On October 7, the world and Jews were once again reminded that the Jews remain the chosen people. As Saul Bellow wrote in To Jerusalem and Back, we are the only people in the world still unable “to take the right to live as a natural right”. The perpetrators may be different, but the script remains the same: once again, Jews were killed simply for being Jews.
The existential reality of not having the right to live has inevitably shaped Jewish identity, making it very easy for Jews to demand recognition as the world’s perennial victims. After all, we are just that.
But this would be a fatal embrace. Most obviously, the rise of identity politics has sacralised victimhood, where Jews who allegedly benefit from “white privilege” are now at the wrong end of the intersectional hierarchy, and thus deserve no special treatment or recognition. Indeed, it is this sense of victimhood that fuels much of today’s antisemitism: in our new moral universe, Jews, not Hamas, are blamed for the October 7 pogrom while the perpetrators are excused as victims of Israeli oppression. We are no longer victims, but the perpetrators of victimhood.

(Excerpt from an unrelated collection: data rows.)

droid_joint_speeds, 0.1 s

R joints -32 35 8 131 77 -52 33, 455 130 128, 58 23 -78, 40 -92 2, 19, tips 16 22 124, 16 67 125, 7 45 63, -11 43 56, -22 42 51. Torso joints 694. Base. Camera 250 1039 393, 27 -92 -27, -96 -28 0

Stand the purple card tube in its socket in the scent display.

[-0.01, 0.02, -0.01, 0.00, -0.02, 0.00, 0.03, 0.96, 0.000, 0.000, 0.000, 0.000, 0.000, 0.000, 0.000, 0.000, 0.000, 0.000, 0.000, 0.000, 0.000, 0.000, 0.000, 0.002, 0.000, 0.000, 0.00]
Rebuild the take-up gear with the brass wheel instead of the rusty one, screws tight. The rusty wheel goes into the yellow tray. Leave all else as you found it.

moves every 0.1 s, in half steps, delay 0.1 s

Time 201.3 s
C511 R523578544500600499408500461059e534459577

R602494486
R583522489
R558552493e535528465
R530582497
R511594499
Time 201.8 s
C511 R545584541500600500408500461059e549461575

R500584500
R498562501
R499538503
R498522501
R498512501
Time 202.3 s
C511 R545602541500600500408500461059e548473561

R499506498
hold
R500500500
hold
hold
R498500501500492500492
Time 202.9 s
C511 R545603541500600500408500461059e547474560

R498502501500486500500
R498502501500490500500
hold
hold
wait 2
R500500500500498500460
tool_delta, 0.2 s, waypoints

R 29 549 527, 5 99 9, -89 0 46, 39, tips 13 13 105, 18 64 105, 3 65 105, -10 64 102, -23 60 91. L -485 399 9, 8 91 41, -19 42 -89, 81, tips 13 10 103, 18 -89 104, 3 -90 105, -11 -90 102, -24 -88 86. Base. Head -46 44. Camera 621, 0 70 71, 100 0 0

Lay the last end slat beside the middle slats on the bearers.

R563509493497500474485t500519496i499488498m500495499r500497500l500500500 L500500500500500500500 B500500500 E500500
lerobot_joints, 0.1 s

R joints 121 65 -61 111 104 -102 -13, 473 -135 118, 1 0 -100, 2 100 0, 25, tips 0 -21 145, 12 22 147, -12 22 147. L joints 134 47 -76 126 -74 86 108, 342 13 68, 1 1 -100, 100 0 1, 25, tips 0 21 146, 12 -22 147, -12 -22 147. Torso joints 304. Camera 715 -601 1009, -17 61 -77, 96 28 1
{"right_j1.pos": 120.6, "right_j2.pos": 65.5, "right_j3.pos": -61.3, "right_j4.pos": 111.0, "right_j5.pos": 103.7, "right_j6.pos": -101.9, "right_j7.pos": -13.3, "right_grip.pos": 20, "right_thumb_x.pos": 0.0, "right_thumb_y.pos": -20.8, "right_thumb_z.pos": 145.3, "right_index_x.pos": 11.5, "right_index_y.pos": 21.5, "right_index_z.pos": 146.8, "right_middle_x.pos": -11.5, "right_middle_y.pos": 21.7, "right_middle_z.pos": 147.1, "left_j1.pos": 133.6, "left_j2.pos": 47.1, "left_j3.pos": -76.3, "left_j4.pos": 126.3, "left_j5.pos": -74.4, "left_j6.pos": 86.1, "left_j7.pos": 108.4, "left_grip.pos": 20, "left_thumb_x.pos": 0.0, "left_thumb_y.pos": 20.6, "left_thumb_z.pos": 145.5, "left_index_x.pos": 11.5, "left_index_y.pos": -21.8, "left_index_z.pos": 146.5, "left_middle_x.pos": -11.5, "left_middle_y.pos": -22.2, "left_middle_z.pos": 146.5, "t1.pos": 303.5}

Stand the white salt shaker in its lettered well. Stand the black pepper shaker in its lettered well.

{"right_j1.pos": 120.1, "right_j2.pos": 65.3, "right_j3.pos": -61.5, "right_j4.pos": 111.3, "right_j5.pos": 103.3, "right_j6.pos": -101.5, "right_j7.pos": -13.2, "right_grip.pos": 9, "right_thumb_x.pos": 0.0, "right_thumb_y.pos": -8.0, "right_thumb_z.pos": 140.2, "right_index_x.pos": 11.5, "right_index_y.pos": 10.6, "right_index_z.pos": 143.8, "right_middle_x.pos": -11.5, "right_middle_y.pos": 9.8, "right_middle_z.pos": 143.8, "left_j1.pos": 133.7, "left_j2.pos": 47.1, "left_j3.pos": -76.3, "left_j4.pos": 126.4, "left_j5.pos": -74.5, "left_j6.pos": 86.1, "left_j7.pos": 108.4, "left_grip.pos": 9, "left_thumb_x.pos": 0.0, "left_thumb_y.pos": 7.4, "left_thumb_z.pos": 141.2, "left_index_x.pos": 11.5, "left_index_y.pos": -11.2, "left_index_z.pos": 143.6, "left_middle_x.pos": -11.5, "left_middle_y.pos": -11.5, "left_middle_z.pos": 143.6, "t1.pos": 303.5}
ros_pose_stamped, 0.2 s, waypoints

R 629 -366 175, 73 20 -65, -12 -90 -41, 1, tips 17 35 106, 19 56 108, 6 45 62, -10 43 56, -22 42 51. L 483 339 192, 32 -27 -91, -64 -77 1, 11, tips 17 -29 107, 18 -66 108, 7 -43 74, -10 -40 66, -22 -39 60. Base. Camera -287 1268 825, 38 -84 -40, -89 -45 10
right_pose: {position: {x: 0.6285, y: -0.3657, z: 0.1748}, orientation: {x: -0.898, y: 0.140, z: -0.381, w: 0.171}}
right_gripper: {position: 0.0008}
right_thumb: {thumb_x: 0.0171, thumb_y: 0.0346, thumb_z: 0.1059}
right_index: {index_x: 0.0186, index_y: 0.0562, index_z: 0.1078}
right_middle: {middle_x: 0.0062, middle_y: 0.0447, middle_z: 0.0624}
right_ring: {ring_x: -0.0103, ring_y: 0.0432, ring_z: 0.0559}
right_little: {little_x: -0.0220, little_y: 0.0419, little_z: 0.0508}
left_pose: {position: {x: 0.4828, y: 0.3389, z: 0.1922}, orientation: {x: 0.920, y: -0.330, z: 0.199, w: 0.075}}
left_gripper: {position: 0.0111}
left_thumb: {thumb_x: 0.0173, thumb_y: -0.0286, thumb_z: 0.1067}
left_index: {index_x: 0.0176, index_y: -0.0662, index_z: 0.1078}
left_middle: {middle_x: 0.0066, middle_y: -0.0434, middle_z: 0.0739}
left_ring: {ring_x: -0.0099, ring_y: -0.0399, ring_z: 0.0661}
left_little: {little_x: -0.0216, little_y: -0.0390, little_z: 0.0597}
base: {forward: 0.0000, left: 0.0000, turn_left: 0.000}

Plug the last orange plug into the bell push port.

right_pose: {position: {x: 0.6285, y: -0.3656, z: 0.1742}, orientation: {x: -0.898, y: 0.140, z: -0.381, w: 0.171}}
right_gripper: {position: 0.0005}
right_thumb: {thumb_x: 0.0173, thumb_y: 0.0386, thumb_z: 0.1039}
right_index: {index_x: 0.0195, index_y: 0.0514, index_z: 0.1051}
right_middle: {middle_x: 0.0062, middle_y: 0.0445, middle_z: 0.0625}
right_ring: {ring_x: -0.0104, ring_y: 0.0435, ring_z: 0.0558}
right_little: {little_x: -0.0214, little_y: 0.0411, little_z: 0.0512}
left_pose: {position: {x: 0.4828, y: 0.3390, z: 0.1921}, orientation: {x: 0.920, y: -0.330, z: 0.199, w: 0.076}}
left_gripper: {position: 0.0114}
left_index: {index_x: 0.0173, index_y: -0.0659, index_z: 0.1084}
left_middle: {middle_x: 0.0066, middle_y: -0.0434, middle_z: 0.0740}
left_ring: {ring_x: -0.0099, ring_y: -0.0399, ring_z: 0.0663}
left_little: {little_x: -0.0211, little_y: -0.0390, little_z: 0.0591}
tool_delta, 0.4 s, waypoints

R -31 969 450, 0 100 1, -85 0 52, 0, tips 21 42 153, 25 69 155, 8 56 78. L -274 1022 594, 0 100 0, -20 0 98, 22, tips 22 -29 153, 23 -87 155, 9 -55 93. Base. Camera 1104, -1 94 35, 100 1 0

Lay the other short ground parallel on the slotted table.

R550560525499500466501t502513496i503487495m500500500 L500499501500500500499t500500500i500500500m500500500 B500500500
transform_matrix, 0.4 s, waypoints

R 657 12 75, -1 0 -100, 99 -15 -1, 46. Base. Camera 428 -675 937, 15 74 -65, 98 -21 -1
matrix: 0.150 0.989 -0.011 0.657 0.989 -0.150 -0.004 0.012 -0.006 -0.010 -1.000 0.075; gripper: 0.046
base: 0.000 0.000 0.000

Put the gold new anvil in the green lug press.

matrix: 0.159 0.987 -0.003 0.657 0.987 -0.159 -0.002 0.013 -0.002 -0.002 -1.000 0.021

Yet there is an even more insidious dimension to the fantasy of Jewish victim identity, one that cedes to the antisemite control over Jewish destiny. Being defined by antisemitism, as Hannah Arendt argued in The Jew as Pariah, is a fatal deception because it can only exist through the continued existence of antisemitism. This is why external and internal threats have always dogged the struggle for Jewish emancipation. The notion of the existential Jew — the Jew defined by others — is irredeemably self-defeating because it cannot escape being complicit in preserving and perpetuating hostility.
For Arendt, the only escape from the “disgrace” of being a Jew was “to fight for the honour of the Jewish people as a whole”. And for her, such a fight meant a political battle for the right of Jews to live as Jews, not a Jewish existence defined by antisemitism. The failure to do so results, as we’re seeing today, in the deadly fatalism of despair, condemning Jews to know only what to be against rather than what to be for — to act as objects rather than the subjects of history.
This dilemma of being objects lies at the heart of the Jewish condition. Jews have not only been at war with antisemitism. They have also been in a perpetual internal war — between those who have embraced fatalism and those who aspire to be the subjects of history.
When Jews refused to be victims, and instead looked up from the Talmud and engaged the outside world, they helped to move humanity towards an age of reason, contributing so much to our collective culture. With just 0.2% of the world’s population, we have produced 32% of the world’s Nobel laureates. That’s got to count for something.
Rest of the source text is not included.